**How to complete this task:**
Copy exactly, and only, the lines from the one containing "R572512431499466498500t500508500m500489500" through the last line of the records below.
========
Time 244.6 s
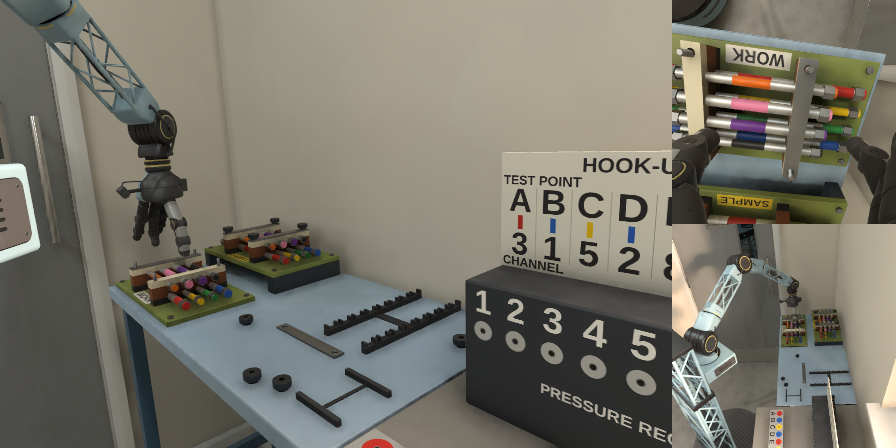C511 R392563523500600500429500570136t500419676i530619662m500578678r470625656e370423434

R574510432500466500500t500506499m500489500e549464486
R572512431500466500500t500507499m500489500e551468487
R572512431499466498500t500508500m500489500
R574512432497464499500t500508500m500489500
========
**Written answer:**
R572512431499466498500t500508500m500489500
R574512432497464499500t500508500m500489500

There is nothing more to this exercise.